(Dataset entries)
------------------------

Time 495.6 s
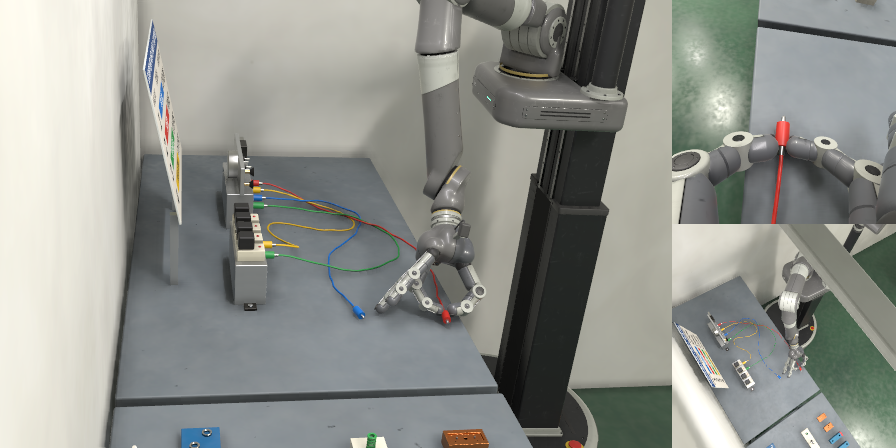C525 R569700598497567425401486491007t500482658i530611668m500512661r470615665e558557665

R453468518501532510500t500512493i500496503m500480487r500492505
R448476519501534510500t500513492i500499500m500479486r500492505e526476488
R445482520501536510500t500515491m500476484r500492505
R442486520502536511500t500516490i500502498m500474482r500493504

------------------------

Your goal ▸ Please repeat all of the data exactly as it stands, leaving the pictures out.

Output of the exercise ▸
Time 495.6 s
C525 R569700598497567425401486491007t500482658i530611668m500512661r470615665e558557665

R453468518501532510500t500512493i500496503m500480487r500492505
R448476519501534510500t500513492i500499500m500479486r500492505e526476488
R445482520501536510500t500515491m500476484r500492505
R442486520502536511500t500516490i500502498m500474482r500493504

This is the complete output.